Model: Years; Engine; Transmission; Power; Admission; Weight; Fuel capacity
A310 V6 Series 1: 1977–1980; 2664 cc (R30 TS) V6; manual transmission 4-speed (type 367-05) 5-speed (type 369-02); 150 PS (110 kW) DIN at 6000 rpm; 1 carburetor single throat Solex 34 TBIA and 1 carburetor double throat Solex 35 CEEI 3 stud R30 inspired suspension.; 980 kg (2,161 lb); 62 L
A310 V6 Series 2: 1981–1985; 2664 cc (R30 TS) V6; manual transmission 5-speed (type 369-02); 1 carburetor single throat Solex 34 TBIA and 1 carburetor double throat Solex 35 CEEI. 4 stud R5 Turbo inspired suspension, restyled exterior, new bumpers; 980 kg (2,161 lb)

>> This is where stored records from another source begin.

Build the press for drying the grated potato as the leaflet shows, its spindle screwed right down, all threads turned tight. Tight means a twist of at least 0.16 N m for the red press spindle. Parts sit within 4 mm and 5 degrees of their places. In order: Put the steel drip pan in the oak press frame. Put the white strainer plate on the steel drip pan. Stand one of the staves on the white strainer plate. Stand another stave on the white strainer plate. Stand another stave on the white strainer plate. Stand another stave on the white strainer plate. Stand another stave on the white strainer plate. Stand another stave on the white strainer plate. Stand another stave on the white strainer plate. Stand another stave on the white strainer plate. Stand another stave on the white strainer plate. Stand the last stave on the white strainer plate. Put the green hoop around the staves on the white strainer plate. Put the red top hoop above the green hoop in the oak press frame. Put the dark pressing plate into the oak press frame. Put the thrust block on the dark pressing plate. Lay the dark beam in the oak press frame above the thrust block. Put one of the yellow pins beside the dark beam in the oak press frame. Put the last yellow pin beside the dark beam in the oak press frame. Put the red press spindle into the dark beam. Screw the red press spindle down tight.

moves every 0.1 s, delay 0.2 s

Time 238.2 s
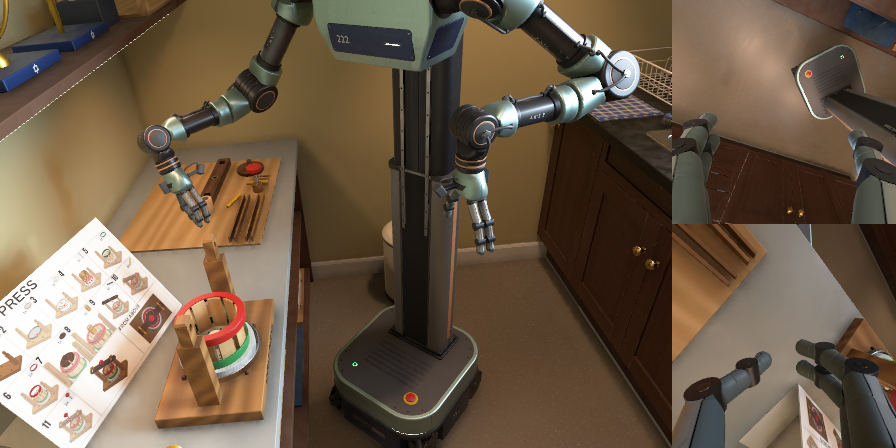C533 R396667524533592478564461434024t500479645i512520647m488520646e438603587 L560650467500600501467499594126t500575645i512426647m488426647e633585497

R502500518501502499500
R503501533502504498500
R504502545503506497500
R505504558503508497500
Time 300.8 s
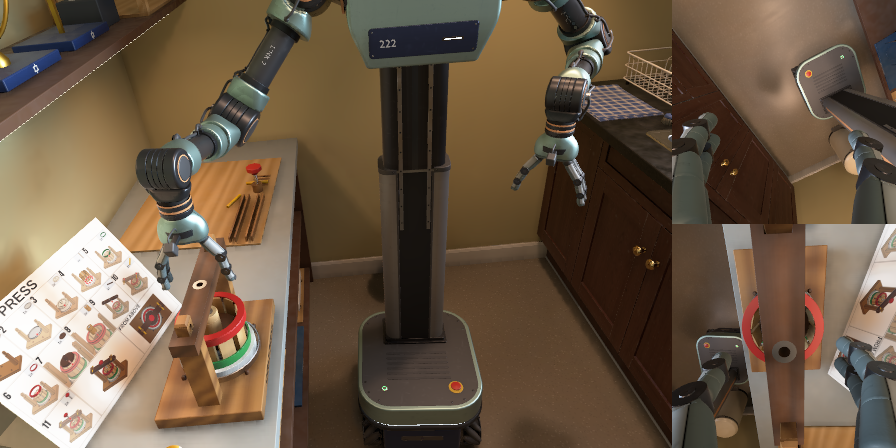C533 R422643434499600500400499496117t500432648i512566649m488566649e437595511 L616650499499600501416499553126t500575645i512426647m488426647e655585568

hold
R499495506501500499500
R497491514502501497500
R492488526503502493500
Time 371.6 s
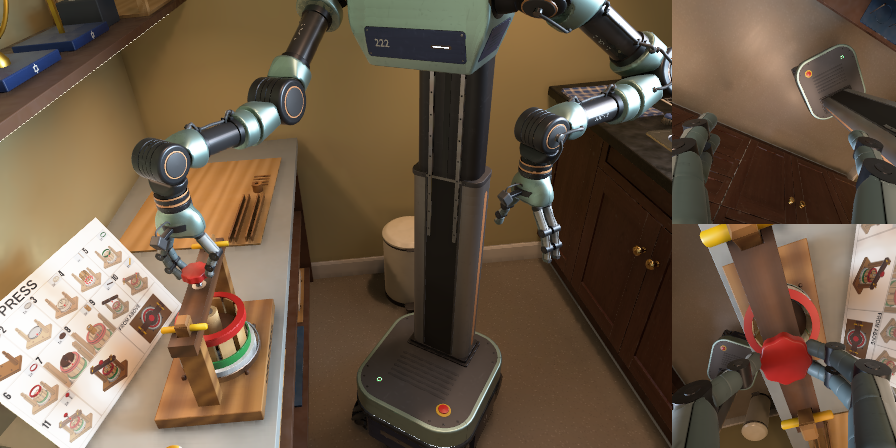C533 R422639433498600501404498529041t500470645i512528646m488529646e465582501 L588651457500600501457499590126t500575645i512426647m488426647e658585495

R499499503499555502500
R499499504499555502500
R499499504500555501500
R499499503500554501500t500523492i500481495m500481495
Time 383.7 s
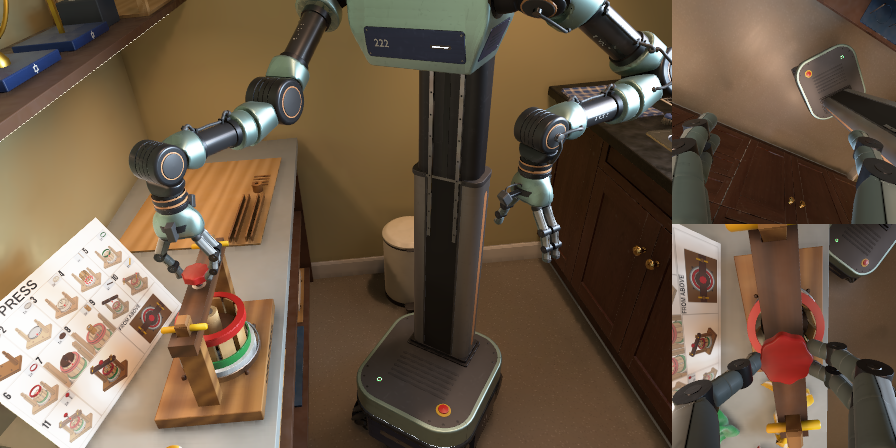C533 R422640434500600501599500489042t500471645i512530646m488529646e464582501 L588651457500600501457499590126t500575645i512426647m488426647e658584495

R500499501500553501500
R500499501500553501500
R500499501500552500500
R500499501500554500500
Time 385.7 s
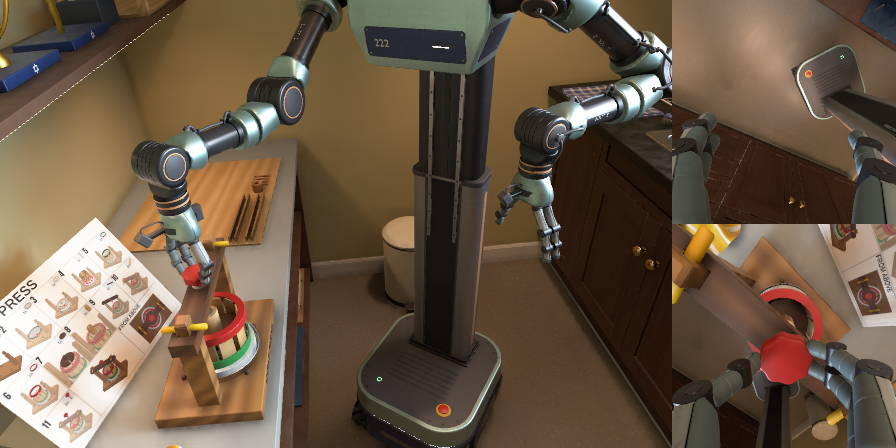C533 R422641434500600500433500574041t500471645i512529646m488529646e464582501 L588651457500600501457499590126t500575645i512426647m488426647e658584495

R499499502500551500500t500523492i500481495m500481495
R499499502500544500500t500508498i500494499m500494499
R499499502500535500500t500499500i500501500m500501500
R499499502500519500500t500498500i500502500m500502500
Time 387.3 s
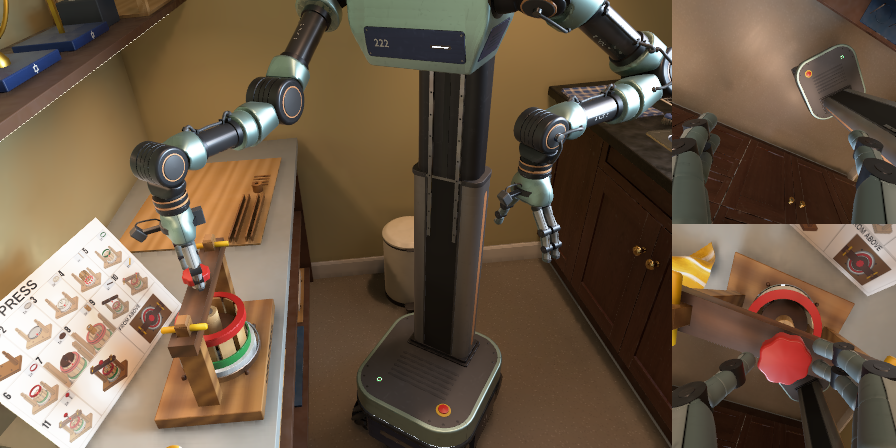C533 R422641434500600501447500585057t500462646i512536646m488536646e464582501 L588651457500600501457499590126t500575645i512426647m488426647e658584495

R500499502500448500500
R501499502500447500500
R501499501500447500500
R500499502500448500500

A310 V6 "Pack GT": 1982–1985; 2664 cc (R30 TS) V6; manual transmission 5-speed (type 369-02); 1 carburetor single throat Solex 34 TBIA and 1 carburetor double throat Solex 35 CEEI. 4 stud R5 Turbo inspired suspension, flared arches, aerodynamic kit, larger wheels etc.; 980 kg (2,161 lb)

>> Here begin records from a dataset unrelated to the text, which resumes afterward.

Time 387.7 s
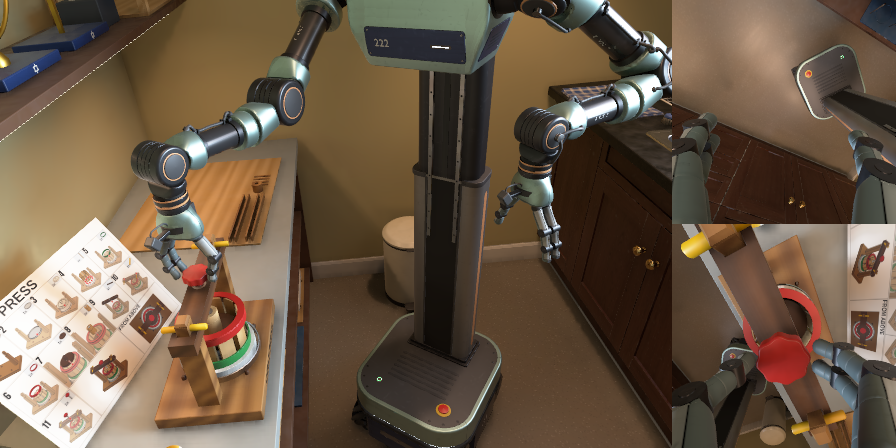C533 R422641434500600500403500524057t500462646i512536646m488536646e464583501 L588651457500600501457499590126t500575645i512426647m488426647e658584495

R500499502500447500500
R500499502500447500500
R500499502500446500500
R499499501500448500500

A310 V6 "Pack GT Boulogne": 1982–1985; 2849 cc (PRV) V6; manual transmission 5-speed (type 369-02); 193 PS (142 kW) DIN at 6000 rpm; 2 carburetor triple throat vertical Weber 46 IDA. 4 stud R5 Turbo inspired suspension, flared arches, aerodynamic kit, larger wheels, etc

===Production numbers===

| Modelyear | Engine | Model | From | To |
| 1971 | 4-cylinder twin-carb | 1600 VE | 001 | 0010 |
| 1972 | 4-cylinder twin-carb | 1600 VE | 0011 | 0550 |
| 1973 | 4-cylinder twin-carb | 1600 VE | 0551 | 1200 |
| 1974 | 4-cylinder injection | 1600 VF | 21185 | 21750 |
| 1975 | 4-cylinder injection | 1600 VF | 21751 | 22016 |
| 1976 | 4-cylinder injection | 1600 VF | 22017 | 22137 |
| 1976 | 4-cylinder single carb | 1600 VG | 40000 | 40386 |
| 1977 | V6 | 2700 VA | 43015 | 43795 |
| 1978 | V6 | 2700 VA | 43796 | 45089 |
| 1979 | V6 | 2700 VA | 45090 | 46355 |
V6 GR IV
| 1980 | V6 | 2700 VA | 46356 | 47683 |
| 1981 | V6 | 2700 VA | 47710 | 48847 |
| 1982 | V6 | 2700 VA | 48848 | 49960 |
| 1983 | V6 | 2700 VA | 49961 | 52093 |
| V6 GT | 2700 VAA |
| 1984 | V6 | 2700 VA | E0000001 | E0001781 |
| V6 GT | 2700 VAA |
| 1985 | V6 | 2700 VA | F0000324 | F0001874 |
| V6 GT | 2700 VAA |

==Future Development==
In February 2025, Alpine announced a second generation of the A310, based on the 800V Alpine Performance Platform which is being developed by Hypercar Alpine. This model is intended to enter the market in 2027 or 2028, following the release of the third-generation A110.